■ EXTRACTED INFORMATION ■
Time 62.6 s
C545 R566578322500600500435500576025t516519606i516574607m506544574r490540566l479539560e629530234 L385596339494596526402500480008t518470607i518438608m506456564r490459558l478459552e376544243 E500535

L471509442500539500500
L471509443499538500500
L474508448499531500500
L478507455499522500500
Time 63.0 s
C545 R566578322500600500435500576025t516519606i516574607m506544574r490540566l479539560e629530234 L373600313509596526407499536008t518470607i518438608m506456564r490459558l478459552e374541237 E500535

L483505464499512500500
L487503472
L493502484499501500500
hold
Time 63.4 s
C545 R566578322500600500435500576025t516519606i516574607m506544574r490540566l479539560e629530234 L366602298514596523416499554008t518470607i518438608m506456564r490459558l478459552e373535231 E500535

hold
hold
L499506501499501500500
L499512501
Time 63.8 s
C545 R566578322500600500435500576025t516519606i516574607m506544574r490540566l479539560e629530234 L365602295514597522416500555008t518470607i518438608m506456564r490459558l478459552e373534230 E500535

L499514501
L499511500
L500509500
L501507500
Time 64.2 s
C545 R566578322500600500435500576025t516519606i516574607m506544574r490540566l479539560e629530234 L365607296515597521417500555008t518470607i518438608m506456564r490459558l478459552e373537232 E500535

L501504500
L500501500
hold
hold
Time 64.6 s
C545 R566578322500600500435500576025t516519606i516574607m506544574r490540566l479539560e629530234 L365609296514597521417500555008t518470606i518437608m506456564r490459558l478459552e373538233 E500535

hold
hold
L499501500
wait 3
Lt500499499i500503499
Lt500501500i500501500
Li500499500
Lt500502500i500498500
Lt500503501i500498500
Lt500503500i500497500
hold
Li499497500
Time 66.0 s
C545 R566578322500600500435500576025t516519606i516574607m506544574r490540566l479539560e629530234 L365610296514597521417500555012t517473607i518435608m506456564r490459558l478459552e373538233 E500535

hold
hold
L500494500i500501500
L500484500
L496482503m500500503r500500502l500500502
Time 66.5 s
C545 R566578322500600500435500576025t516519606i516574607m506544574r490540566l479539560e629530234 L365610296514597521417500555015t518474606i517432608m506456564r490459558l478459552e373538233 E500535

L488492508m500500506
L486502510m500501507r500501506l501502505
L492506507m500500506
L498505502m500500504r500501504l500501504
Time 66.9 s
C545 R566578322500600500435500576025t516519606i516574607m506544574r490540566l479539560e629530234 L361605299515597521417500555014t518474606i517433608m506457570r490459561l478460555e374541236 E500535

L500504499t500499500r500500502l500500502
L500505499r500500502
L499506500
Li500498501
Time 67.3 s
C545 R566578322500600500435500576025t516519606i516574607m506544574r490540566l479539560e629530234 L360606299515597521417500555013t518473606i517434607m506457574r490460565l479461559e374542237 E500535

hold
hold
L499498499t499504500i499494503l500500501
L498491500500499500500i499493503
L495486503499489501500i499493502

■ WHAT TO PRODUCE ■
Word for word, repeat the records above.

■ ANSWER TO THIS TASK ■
Time 62.6 s
C545 R566578322500600500435500576025t516519606i516574607m506544574r490540566l479539560e629530234 L385596339494596526402500480008t518470607i518438608m506456564r490459558l478459552e376544243 E500535

L471509442500539500500
L471509443499538500500
L474508448499531500500
L478507455499522500500
Time 63.0 s
C545 R566578322500600500435500576025t516519606i516574607m506544574r490540566l479539560e629530234 L373600313509596526407499536008t518470607i518438608m506456564r490459558l478459552e374541237 E500535

L483505464499512500500
L487503472
L493502484499501500500
hold
Time 63.4 s
C545 R566578322500600500435500576025t516519606i516574607m506544574r490540566l479539560e629530234 L366602298514596523416499554008t518470607i518438608m506456564r490459558l478459552e373535231 E500535

hold
hold
L499506501499501500500
L499512501
Time 63.8 s
C545 R566578322500600500435500576025t516519606i516574607m506544574r490540566l479539560e629530234 L365602295514597522416500555008t518470607i518438608m506456564r490459558l478459552e373534230 E500535

L499514501
L499511500
L500509500
L501507500
Time 64.2 s
C545 R566578322500600500435500576025t516519606i516574607m506544574r490540566l479539560e629530234 L365607296515597521417500555008t518470607i518438608m506456564r490459558l478459552e373537232 E500535

L501504500
L500501500
hold
hold
Time 64.6 s
C545 R566578322500600500435500576025t516519606i516574607m506544574r490540566l479539560e629530234 L365609296514597521417500555008t518470606i518437608m506456564r490459558l478459552e373538233 E500535

hold
hold
L499501500
wait 3
Lt500499499i500503499
Lt500501500i500501500
Li500499500
Lt500502500i500498500
Lt500503501i500498500
Lt500503500i500497500
hold
Li499497500
Time 66.0 s
C545 R566578322500600500435500576025t516519606i516574607m506544574r490540566l479539560e629530234 L365610296514597521417500555012t517473607i518435608m506456564r490459558l478459552e373538233 E500535

hold
hold
L500494500i500501500
L500484500
L496482503m500500503r500500502l500500502
Time 66.5 s
C545 R566578322500600500435500576025t516519606i516574607m506544574r490540566l479539560e629530234 L365610296514597521417500555015t518474606i517432608m506456564r490459558l478459552e373538233 E500535

L488492508m500500506
L486502510m500501507r500501506l501502505
L492506507m500500506
L498505502m500500504r500501504l500501504
Time 66.9 s
C545 R566578322500600500435500576025t516519606i516574607m506544574r490540566l479539560e629530234 L361605299515597521417500555014t518474606i517433608m506457570r490459561l478460555e374541236 E500535

L500504499t500499500r500500502l500500502
L500505499r500500502
L499506500
Li500498501
Time 67.3 s
C545 R566578322500600500435500576025t516519606i516574607m506544574r490540566l479539560e629530234 L360606299515597521417500555013t518473606i517434607m506457574r490460565l479461559e374542237 E500535

hold
hold
L499498499t499504500i499494503l500500501
L498491500500499500500i499493503
L495486503499489501500i499493502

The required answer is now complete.